Hold on to your love handles... because I'm about to present a transformation story with some refreshing truth. The photo below might frighten you a little bit, but the truth is, you should never be afraid of the truth! This is how I look at the middle age of 51, post-180-pound-weight loss, and without the benefit of skin tightening surgery. I brought this change about through clean eating, regular movement, and paying attention to who I am. The latter is an ongoing process that involves riding out bad moods and dark days without downing enough chip-aisle-offerings for six people.
People who knew me at my former size often don't recognize me if we haven't seen each other in a while. Relative newcomers to my life are astonished at the before pictures. And then there's the segment of America whom I have let down, for I have not arrived at my destination in a bikini. It's true... when I was in the highly-focused weight loss phase of my life, which lasted about two years, I deliberately abstained from the steady rounds of Kool-Aid being served to women like me. The refrain is as common as it is antiquated, but it's still sadly a part of our culture, this bikini fetish. Most weight transformation stories spotlighted in national forums such as "The Today Show" and "Shape" magazine aren't complete without this syrupy, yawningly-predictable finale.
Here's the deal American media: An itsy bitsy bikini was never on my radar. How could it have been? I've dealt with weight issues since childhood. The stretch marks were embedded at age 11. I weighed in excess of 300 pounds for 20 years and didn't begin dropping weight in earnest until the age of 44. Now you see why the two-piece ship has sailed. And I'm OK with it. I realize it's something I could obsessively achieve if I were to get significant amounts of cosmetic surgery while simultaneously emulating the eating habits of a fitness model (that means an unappetizing frequency of egg white omelets, in case you were curious).
I've made all the sacrifices I'm willing to make. There's food I'd love to still be eating, but it's now off the list. Exercise is a regular part of my life, but not in a militaristic sense. I face uncomfortable feelings and confront unpleasant people and situations rather than run from them. Why does it work? Because it's a formula I can live with. Channeling more of my time and energy to reach a more stringent (and kind of meaningless) goal is where I'm drawing the line.

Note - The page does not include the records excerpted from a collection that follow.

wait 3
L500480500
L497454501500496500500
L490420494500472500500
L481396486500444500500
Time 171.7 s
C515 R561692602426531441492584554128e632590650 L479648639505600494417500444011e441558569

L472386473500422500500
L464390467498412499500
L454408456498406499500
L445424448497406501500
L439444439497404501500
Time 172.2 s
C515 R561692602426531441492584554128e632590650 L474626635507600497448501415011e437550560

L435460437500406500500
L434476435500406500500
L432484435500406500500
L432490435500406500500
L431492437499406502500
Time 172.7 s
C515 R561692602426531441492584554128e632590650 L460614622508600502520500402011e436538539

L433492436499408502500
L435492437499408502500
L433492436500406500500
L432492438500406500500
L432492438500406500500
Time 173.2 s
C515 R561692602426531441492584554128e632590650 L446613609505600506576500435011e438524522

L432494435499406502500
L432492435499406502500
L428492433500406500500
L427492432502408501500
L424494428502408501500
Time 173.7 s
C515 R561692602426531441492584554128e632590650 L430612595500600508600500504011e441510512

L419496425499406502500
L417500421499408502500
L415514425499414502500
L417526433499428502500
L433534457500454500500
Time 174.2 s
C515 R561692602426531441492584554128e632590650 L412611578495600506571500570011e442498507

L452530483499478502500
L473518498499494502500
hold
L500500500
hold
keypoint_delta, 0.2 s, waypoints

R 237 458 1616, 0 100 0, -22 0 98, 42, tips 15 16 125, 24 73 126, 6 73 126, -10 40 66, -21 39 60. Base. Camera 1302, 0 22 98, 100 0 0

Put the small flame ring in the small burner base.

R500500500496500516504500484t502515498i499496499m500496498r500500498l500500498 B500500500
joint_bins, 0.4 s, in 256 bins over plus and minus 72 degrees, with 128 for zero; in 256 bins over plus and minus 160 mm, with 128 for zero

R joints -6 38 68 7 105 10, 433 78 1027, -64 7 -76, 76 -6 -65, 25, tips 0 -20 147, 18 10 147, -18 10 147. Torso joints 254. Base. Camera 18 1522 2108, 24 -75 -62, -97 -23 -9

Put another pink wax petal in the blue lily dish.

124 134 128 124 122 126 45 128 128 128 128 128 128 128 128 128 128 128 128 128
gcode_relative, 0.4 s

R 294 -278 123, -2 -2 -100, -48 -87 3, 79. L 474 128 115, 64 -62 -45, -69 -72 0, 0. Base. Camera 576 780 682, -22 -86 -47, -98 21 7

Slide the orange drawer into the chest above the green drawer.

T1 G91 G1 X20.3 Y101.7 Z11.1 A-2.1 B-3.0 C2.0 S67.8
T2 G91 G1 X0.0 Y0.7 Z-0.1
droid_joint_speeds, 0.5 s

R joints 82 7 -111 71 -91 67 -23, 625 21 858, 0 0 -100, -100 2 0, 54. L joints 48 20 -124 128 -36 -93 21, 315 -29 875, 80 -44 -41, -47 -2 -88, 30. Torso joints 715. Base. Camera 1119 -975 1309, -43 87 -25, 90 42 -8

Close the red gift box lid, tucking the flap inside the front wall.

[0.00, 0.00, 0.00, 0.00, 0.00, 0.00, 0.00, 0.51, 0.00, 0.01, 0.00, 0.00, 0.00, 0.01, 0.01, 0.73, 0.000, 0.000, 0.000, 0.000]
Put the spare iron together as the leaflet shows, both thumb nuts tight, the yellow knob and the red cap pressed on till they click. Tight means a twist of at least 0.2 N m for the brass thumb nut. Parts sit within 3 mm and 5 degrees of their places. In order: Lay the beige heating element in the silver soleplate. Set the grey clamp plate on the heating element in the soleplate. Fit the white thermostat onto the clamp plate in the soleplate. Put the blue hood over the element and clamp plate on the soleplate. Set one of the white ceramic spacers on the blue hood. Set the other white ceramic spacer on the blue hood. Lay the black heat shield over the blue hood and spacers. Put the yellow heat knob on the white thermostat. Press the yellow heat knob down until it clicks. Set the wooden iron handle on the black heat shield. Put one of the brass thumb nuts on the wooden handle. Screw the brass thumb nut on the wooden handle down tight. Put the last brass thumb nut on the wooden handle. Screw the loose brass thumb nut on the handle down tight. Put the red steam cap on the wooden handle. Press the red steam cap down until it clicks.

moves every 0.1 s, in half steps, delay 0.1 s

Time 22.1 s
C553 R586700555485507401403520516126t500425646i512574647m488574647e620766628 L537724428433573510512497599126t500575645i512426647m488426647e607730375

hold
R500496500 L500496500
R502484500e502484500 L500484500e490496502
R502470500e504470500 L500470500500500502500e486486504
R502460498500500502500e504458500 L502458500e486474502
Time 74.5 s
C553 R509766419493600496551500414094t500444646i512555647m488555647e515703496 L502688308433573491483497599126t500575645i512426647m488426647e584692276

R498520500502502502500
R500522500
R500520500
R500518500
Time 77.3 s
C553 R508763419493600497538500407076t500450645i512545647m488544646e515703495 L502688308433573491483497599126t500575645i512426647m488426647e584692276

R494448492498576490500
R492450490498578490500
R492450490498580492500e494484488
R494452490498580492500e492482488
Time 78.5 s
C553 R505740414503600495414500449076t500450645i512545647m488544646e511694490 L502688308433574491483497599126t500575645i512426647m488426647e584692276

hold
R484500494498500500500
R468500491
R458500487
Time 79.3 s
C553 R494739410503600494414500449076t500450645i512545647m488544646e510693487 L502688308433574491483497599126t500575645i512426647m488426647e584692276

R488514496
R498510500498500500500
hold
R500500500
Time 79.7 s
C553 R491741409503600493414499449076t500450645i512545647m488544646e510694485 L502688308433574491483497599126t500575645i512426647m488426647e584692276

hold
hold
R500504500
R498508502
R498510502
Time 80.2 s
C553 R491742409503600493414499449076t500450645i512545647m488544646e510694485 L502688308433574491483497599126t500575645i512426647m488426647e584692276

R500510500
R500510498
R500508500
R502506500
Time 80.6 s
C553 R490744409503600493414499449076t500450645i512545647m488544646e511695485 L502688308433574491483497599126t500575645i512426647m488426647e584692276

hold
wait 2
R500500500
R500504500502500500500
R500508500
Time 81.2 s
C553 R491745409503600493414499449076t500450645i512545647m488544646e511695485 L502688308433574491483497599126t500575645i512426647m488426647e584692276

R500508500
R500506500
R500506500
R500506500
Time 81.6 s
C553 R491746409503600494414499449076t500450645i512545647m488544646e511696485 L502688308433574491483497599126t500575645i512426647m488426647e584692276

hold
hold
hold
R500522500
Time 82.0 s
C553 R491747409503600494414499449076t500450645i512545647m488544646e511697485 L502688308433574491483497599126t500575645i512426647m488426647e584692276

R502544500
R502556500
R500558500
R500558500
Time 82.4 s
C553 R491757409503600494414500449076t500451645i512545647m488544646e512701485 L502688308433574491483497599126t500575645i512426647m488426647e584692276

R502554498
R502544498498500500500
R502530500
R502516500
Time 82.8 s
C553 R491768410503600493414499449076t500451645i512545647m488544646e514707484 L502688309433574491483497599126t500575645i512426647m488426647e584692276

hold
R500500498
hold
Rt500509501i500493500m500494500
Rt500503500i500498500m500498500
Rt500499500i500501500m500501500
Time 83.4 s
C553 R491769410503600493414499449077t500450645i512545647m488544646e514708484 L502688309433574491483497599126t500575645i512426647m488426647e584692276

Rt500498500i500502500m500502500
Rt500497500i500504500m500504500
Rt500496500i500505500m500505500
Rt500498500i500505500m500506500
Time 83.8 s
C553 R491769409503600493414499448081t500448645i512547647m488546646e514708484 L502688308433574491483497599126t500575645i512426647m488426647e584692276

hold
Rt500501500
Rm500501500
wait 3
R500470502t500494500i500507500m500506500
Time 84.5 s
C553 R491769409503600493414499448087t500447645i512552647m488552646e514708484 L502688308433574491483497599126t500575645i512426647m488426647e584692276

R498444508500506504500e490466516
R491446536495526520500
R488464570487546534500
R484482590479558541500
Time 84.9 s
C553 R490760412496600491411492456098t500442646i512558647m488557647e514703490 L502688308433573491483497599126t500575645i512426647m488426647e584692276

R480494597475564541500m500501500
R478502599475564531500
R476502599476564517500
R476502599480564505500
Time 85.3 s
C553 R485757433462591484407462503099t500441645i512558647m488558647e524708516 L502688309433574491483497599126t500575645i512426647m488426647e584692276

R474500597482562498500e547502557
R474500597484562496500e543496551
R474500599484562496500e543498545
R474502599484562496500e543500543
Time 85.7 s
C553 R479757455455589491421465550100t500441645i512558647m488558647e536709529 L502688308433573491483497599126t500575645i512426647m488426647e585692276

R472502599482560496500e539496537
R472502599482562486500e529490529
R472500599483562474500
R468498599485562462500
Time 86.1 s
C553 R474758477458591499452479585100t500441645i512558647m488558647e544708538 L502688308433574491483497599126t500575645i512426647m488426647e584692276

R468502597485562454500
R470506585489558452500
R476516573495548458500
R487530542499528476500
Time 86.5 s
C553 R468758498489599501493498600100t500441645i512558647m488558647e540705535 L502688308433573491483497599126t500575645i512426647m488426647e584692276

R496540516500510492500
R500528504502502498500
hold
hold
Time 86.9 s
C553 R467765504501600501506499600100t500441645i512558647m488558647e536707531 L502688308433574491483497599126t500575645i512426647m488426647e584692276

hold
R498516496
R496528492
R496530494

I have no apologies to offer. Why should I? I was a worthy human being before the weight loss. Now I'm simply that same worthy person who's lighter and freer. And I don't waste precious energy wringing my hands that I don't look like Gigi Hadid. Of course, I wouldn't MIND looking like her, but that's not the hand life dealt me. Instead, I feel it's far wiser to focus on all the good in my life, including just how miraculous and wonderful my body is and how good it has been to me and continues to shower me with strength, good health, and other blessings. It's almost as if there might be a silent conspiracy to make women perpetually dissatisfied with themselves.
So take a good look at this before-and-after story my dears. I'm very happy with it. This IS the equivalent of my bikini shot. It's where I've landed after years of self-hatred and turmoil. Not good news to the diet and beauty industries, but more and more of us are becoming de-programmed... and that's where the root of all transformation begins.